AM: I wanted to ask, because we’ve been talking about dystopias you’ve been influenced by, what, in your mind, makes a good dystopia?
RH: I like dystopias where you get a sense that it’s pervasive and everyone is accountable to it and it’s not just one party. It’s complex and holds people accountable. I think that’s why I love the Hulu remake of The Handmaid’s Tale, seeing it from the Commander’s perspective and from the Commander’s wife’s perspective. What’s really interesting is, seeing that, you almost understand where they’re coming from. It’s not just that you are the good guys and these are the bad guys. You can still tell that some people are more morally aligned than others, but at the same time, they are human beings. They’re not just dismissed as evil anomalies. You can see how society actually got there. Those are the types of dystopias that I really love. They feel realistic and even more inevitable in some ways.

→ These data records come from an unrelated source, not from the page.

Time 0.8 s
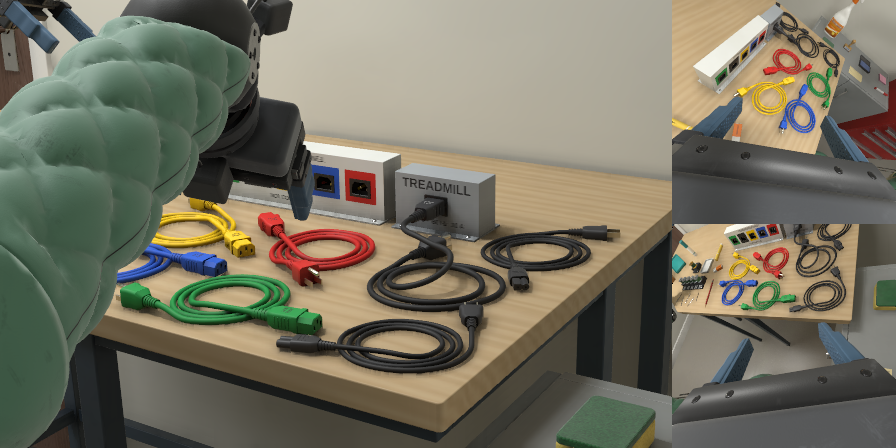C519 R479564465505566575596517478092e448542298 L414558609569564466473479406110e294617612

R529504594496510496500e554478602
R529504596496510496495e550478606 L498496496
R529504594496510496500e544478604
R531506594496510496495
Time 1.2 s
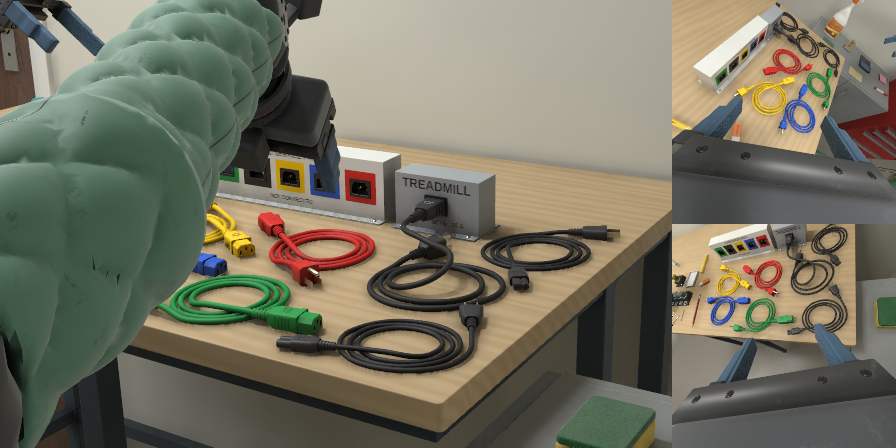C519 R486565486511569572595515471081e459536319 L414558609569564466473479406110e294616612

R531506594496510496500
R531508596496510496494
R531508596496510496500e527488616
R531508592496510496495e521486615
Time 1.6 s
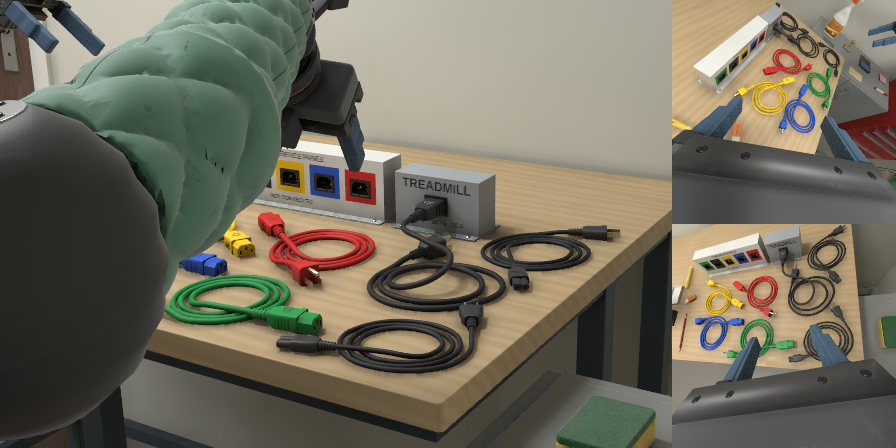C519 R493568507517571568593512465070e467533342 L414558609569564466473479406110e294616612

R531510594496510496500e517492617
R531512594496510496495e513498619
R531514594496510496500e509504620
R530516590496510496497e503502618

I always feel like my favorite dystopias have at their heart a utopia that’s failed. That’s always really fascinating to me. You can say, “Oh, what if the world was this terrible place?” but the thing is, that feels like an action movie. But if you say, “This world is terrible, but you can understand why they got there,” that’s different. I think the most heartbreaking dystopias are the ones where you see why the people are convinced into doing what they’re doing. In A Brave New World, when the commander in chief is like, “Well, everyone’s happy now! What’s wrong with that?” that to me is so terrifying, because it seems like it could happen so easily. And it’s so heartbreaking, because people are just trying to do their best and things sort of spiral out of control.
AH: I don’t want to ask about the future, since we’ve already talked so much about the future. I wanted to ask, in writing Suicide Club, what have you learned about your writing and your attachment to certain themes. Going forward, has writing the book encouraged you to explore other themes further?
RH: It made me realize just how obsessed with death I am. [Laughs] I always knew that I guess, but writing an entire book about it, I was like, “Oh, I should probably see someone about this.” I’ve spent a lot of time thinking about these kinds of things, which probably helped the book. I think those themes will always be present in my work, because even in my short fiction, implicitly, there is some theme of loss or the passage of time and aging, and it’s still popping up but in different ways. I’m working on another book right now, not dystopian, it’s kind of realist and historical. I already see similar themes starting to creep in. As a writer there are certain things that you’re preoccupied with, and they haunt your writing all of your life. For me, it might be aging and loss. [Laughs]
Before I wrote this book, I was always worried that I wasn’t doing it the right way, or that I wasn’t planning well, or the outlining was really all over the place and it wasn’t proceeding logically. It was so messy and so much trial and error. At the time, I thought this meant I was doing something wrong and that it wasn’t going to be a book, that I was never going to find the story. But now, after having gone through that, the many rounds of edits, the cutting of hundreds of thousands of words, I’m realizing that is my process. Which is, on one hand, depressing and stressful, but at the same time it’s quite reassuring. Even as I start this new book and feel that this is hopeless, I know from my experience writing Suicide Club that even if it feels that way, it can still turn out to be a cohesive piece of work that I’m happy with.